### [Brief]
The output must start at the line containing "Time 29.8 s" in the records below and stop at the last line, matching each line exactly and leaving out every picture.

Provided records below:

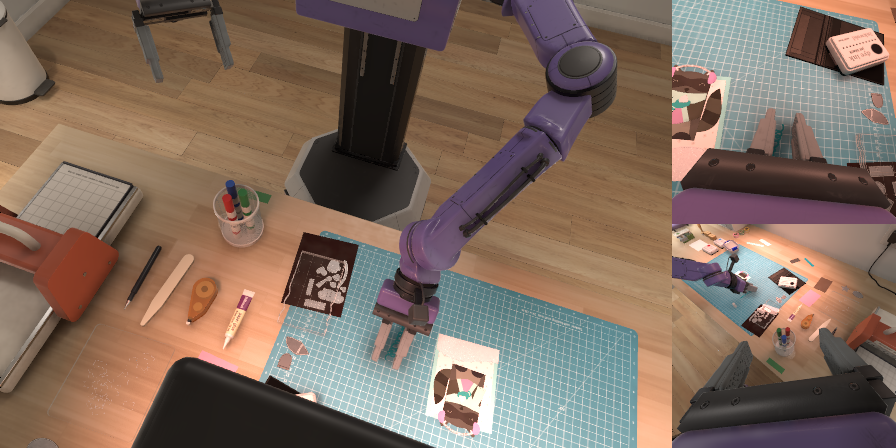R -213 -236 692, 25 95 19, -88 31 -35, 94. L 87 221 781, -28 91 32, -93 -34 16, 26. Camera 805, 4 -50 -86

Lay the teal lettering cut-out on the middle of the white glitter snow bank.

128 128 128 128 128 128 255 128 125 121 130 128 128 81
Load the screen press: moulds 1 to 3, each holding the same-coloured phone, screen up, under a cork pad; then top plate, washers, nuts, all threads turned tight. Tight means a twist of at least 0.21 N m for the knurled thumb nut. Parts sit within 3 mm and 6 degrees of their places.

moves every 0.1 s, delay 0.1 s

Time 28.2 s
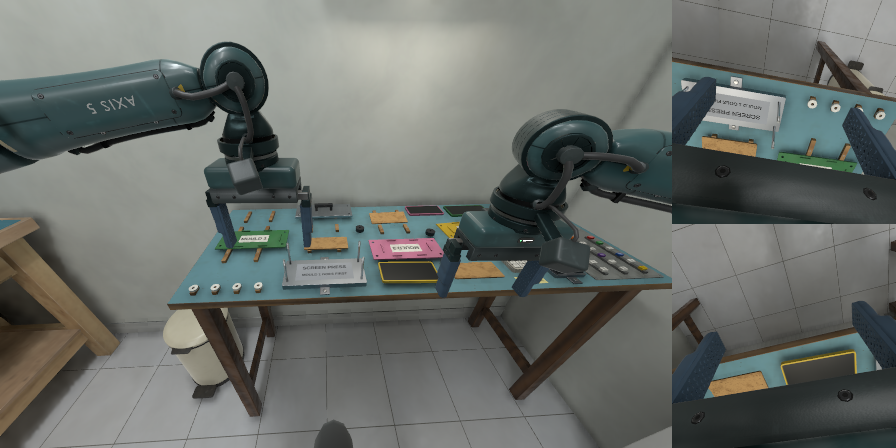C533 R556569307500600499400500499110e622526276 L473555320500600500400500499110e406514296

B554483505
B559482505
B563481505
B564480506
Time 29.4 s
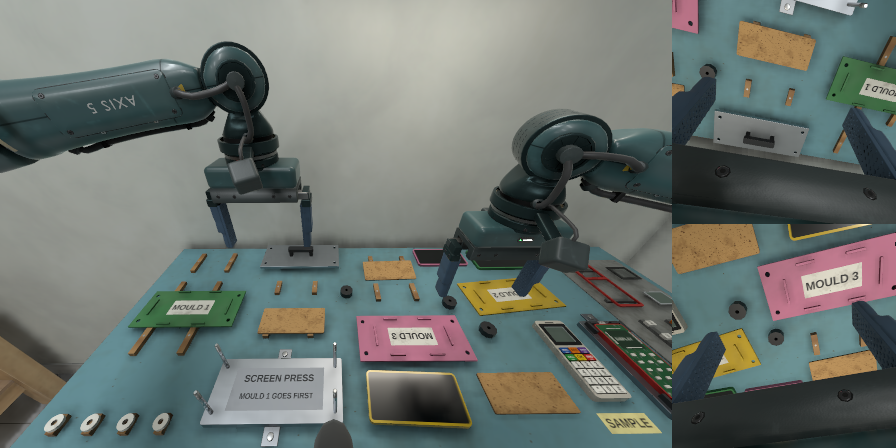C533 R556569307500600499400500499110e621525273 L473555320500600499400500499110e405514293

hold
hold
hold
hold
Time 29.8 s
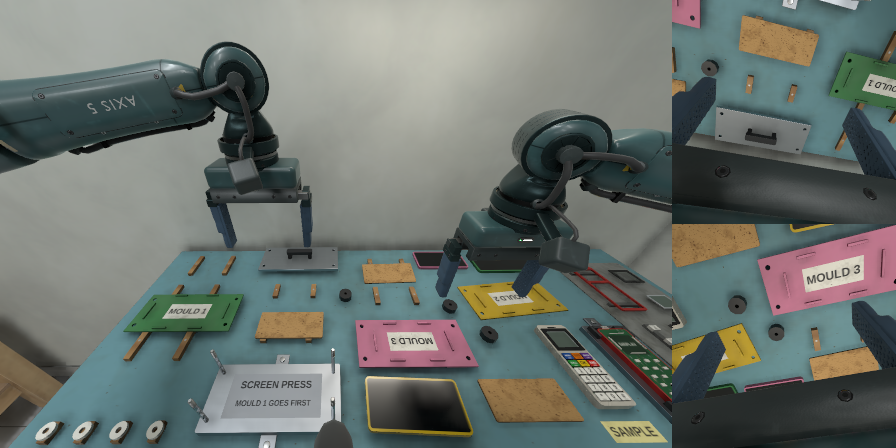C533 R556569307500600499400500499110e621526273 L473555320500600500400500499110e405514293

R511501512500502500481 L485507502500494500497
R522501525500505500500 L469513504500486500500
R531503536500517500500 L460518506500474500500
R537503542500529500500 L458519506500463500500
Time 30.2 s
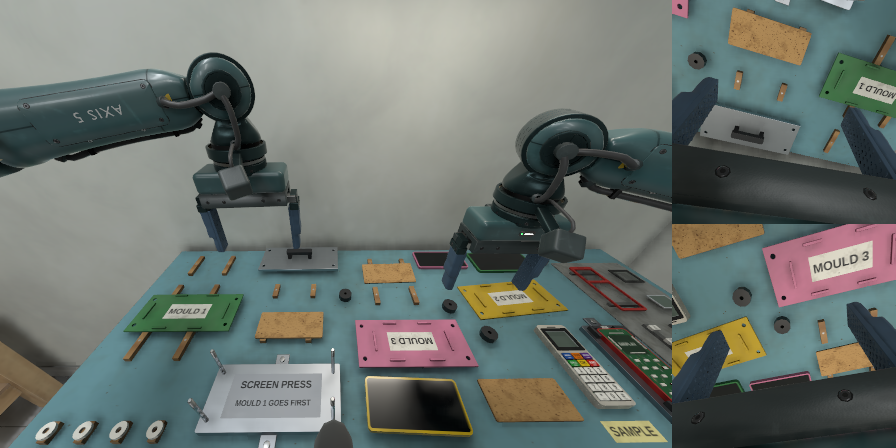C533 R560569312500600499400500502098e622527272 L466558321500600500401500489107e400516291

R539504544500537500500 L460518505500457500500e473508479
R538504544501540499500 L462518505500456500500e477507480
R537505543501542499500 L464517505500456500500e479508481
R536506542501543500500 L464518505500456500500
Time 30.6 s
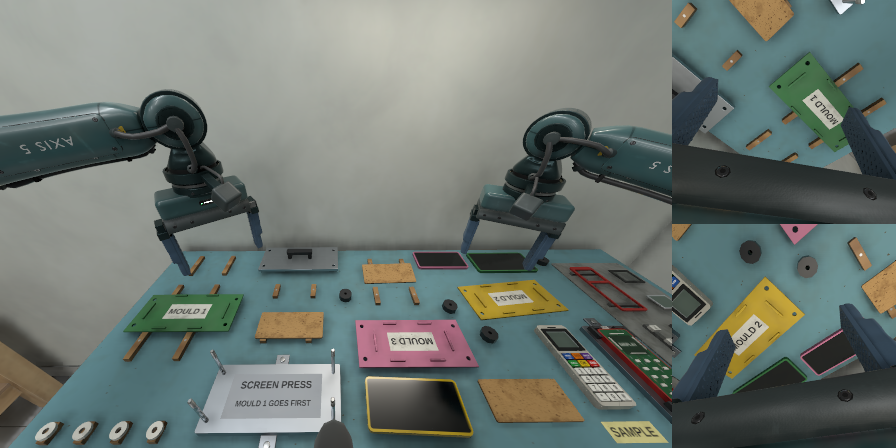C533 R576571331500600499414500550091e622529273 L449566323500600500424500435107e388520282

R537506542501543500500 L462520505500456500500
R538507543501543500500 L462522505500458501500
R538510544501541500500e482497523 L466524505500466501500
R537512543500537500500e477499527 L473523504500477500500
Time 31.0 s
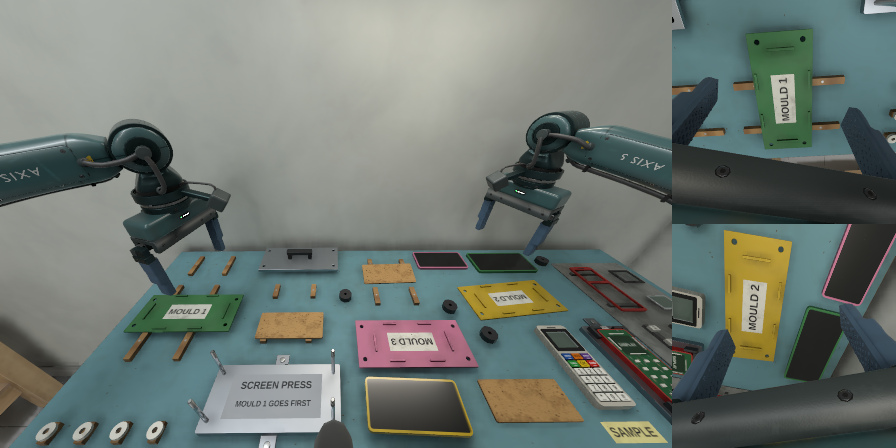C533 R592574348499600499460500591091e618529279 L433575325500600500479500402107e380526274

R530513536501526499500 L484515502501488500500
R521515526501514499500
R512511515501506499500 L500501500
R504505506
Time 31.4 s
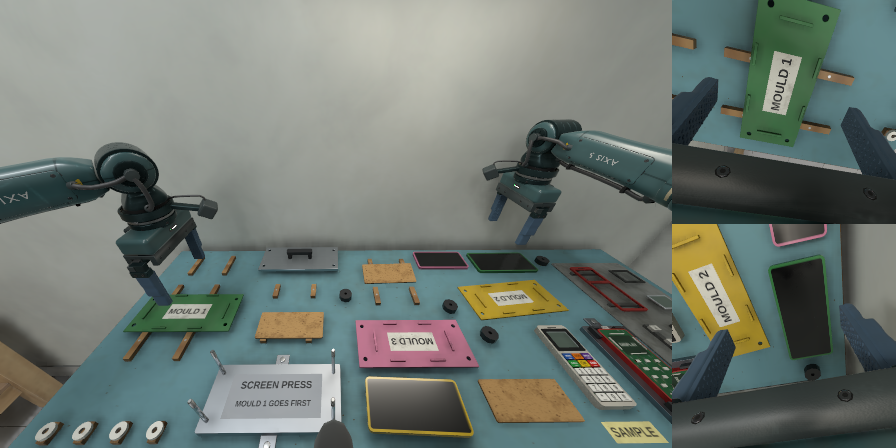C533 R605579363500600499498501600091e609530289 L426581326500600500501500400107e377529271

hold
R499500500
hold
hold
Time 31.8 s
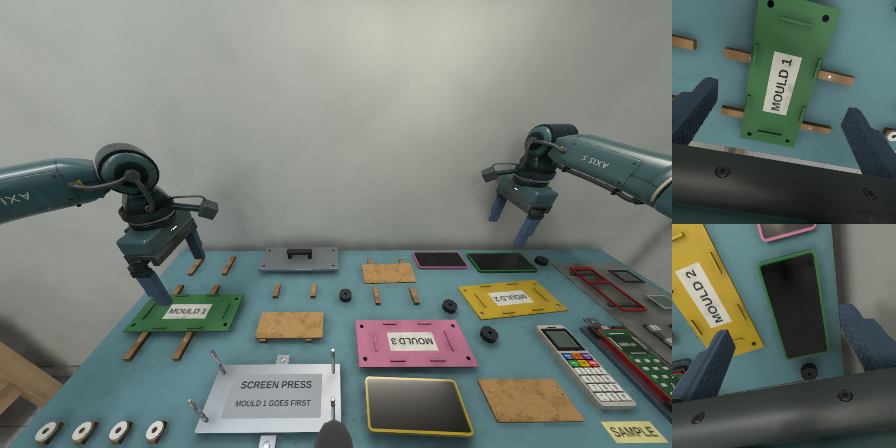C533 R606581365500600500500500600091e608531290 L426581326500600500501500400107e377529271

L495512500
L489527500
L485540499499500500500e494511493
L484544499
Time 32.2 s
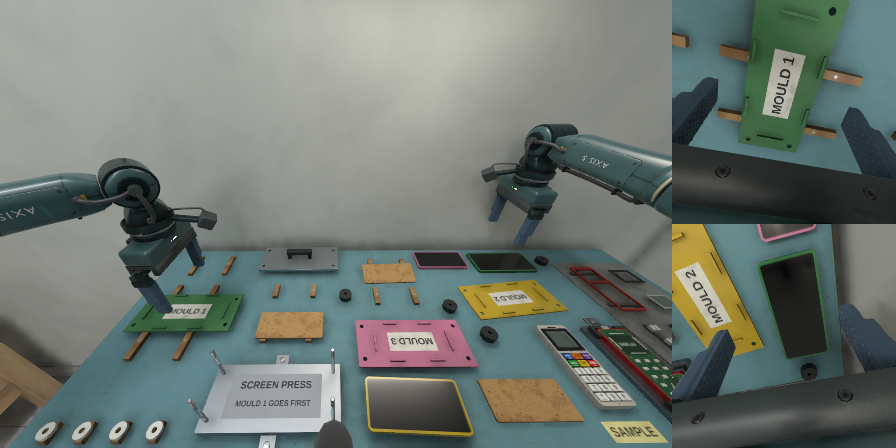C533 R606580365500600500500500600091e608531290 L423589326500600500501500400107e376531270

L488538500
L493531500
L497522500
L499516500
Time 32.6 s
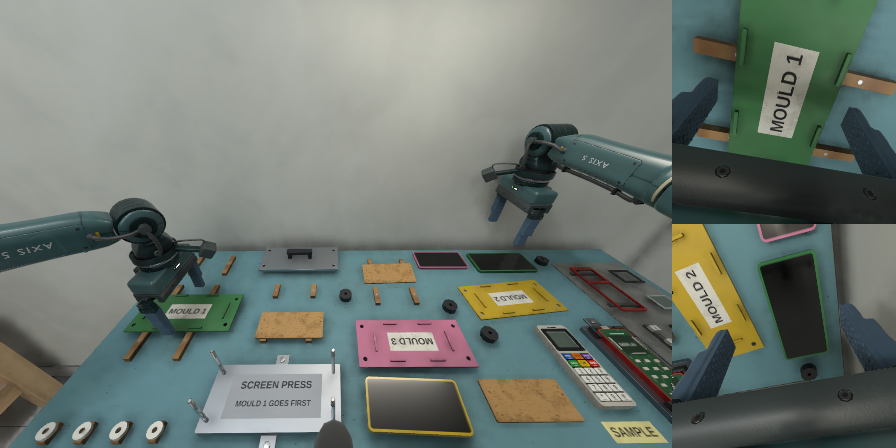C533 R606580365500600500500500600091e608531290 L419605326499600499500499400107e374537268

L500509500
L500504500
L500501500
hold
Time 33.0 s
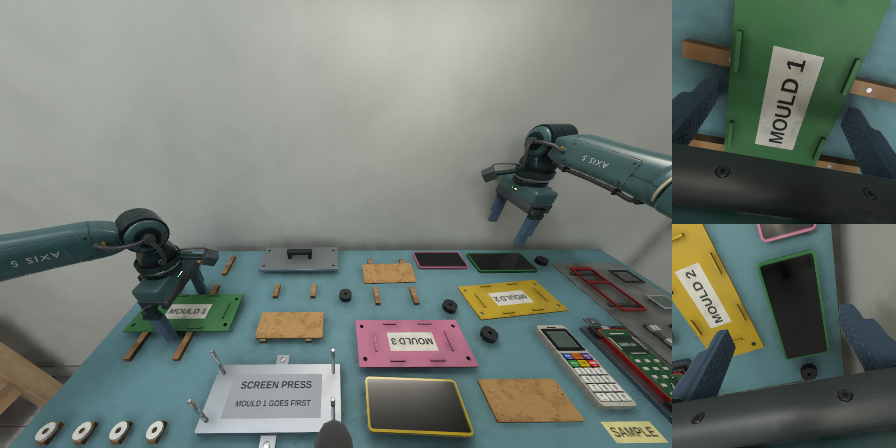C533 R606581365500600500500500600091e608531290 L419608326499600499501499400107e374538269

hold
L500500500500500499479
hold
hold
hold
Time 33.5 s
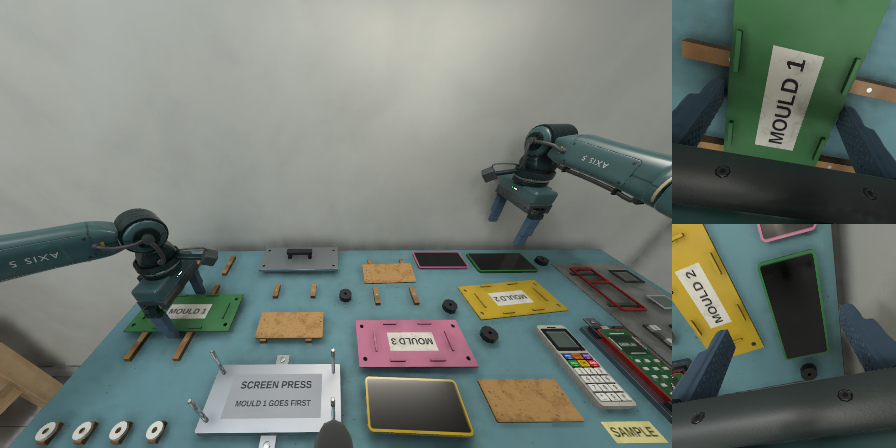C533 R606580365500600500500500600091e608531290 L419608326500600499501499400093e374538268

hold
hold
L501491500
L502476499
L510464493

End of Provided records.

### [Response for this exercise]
Time 29.8 s
C533 R556569307500600499400500499110e621526273 L473555320500600500400500499110e405514293

R511501512500502500481 L485507502500494500497
R522501525500505500500 L469513504500486500500
R531503536500517500500 L460518506500474500500
R537503542500529500500 L458519506500463500500
Time 30.2 s
C533 R560569312500600499400500502098e622527272 L466558321500600500401500489107e400516291

R539504544500537500500 L460518505500457500500e473508479
R538504544501540499500 L462518505500456500500e477507480
R537505543501542499500 L464517505500456500500e479508481
R536506542501543500500 L464518505500456500500
Time 30.6 s
C533 R576571331500600499414500550091e622529273 L449566323500600500424500435107e388520282

R537506542501543500500 L462520505500456500500
R538507543501543500500 L462522505500458501500
R538510544501541500500e482497523 L466524505500466501500
R537512543500537500500e477499527 L473523504500477500500
Time 31.0 s
C533 R592574348499600499460500591091e618529279 L433575325500600500479500402107e380526274

R530513536501526499500 L484515502501488500500
R521515526501514499500
R512511515501506499500 L500501500
R504505506
Time 31.4 s
C533 R605579363500600499498501600091e609530289 L426581326500600500501500400107e377529271

hold
R499500500
hold
hold
Time 31.8 s
C533 R606581365500600500500500600091e608531290 L426581326500600500501500400107e377529271

L495512500
L489527500
L485540499499500500500e494511493
L484544499
Time 32.2 s
C533 R606580365500600500500500600091e608531290 L423589326500600500501500400107e376531270

L488538500
L493531500
L497522500
L499516500
Time 32.6 s
C533 R606580365500600500500500600091e608531290 L419605326499600499500499400107e374537268

L500509500
L500504500
L500501500
hold
Time 33.0 s
C533 R606581365500600500500500600091e608531290 L419608326499600499501499400107e374538269

hold
L500500500500500499479
hold
hold
hold
Time 33.5 s
C533 R606580365500600500500500600091e608531290 L419608326500600499501499400093e374538268

hold
hold
L501491500
L502476499
L510464493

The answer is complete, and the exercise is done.